The Asia Securities Industry and Financial Markets Association (ASIFMA) said in a report on Friday, noted that the regulatory hotch-potch is making it tough for firms to scale up even as governments across Asia - most notably Hong Kong and Singapore - have launched a raft of initiatives to grab a slice of the $100 billion invested in fintech globally.
"The regulatory landscape is very fragmented and a lot of the initiatives, though well-intentioned, are not necessarily well thought through," said Mark Austen, CEO of ASIFMA.
A call on Asian regulators to coordinate better and to adopt a consistent set of best practices for fostering fintech in the region, was given by the lobby group, which represents global banks and asset managers such as Goldman Sachs and BlackRock.
"By not cooperating on fintech, Asian financial centers are putting themselves at a real disadvantage relative to the rest of the world: that traditional competitive dynamic and rivalry between the likes of Hong Kong and Singapore may actually in this case be a disadvantage," said Hannah Cassidy, partner at Herbert Smith Freehills in Hong Kong, which contributed to the report.
According to a February report by global regulatory body the International Organization of Securities Commissions(IOSCO), thousands of fintech start-ups continue to proliferate, as investors poured $19 billion worldwide into fintech - including P2P lenders, distributed ledger technology and crowdfunding platforms - in 2016 alone.
From incubators and grants, to temporary license waiver schemes, with competition fiercest between rivals Hong Kong and Singapore, a range of special programs to attract and foster fintech ventures have been launched by Hong Kong, Singapore, Australia, Japan, South Korea and Malaysia.
Regulators are still struggling to establish clear and consistent regimes for fintech firms because they often operate innovative business models even while all these markets operate well-defined licensing and supervisory regimes for traditional financial firms including banks, brokers, insurance companies and funds.

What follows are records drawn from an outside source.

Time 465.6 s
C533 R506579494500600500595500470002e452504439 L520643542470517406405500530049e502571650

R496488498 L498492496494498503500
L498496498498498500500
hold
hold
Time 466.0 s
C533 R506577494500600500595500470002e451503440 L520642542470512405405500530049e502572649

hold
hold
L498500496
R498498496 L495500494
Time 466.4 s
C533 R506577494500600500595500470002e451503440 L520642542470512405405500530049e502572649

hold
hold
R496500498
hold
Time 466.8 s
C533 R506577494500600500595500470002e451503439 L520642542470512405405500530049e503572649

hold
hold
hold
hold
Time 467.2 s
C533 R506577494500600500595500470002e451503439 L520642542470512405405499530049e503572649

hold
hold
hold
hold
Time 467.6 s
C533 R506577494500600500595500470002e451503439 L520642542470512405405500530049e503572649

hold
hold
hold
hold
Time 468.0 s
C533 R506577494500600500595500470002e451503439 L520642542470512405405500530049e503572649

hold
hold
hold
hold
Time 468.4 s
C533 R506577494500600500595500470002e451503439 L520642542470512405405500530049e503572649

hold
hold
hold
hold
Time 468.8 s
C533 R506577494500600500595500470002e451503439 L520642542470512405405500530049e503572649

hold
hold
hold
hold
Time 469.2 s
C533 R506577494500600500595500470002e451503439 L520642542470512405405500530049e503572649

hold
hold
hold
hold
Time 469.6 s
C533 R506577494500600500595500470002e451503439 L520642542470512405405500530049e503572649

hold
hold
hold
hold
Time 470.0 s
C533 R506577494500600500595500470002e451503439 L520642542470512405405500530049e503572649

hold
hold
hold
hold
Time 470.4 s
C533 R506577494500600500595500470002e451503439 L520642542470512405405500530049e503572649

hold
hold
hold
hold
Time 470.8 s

For example, while cryptocurrency exchanges are licensed as online shopping malls, akin to clothes retailers, in South Korea, they are licensed as money changers and regulated by the customs authority in Hong Kong.
Aurelien Menant, CEO of Hong Kong bitcoin exchange said that  this makes it very expensive for fintech firms based in places with small domestic markets like Hong Kong, Singapore and Australia to expand into the broader region.
"This is a very important issue for fintech firms in Asia," he said, adding he would welcome tougher standardized rules for alternative currency exchanges across the region.
in markets like Hong Kong, some aspiring fintech firms have struggled to gain licenses due to the lack of regulatory clarity.
"We are open to cooperation with regional and global regulators on fintech," the Hong Kong Securities and Futures Commission (SFC) said in a statement, adding it would be entering into new regulatory cooperations shortly, without elaborating.
The SFC conducts dialogue with other watchdogs through a dedicated fintech liaison officer and that it has taken a leading role in discussions around fintech within IOSCO.
There were no comments made by the Monetary Authority of Singapore.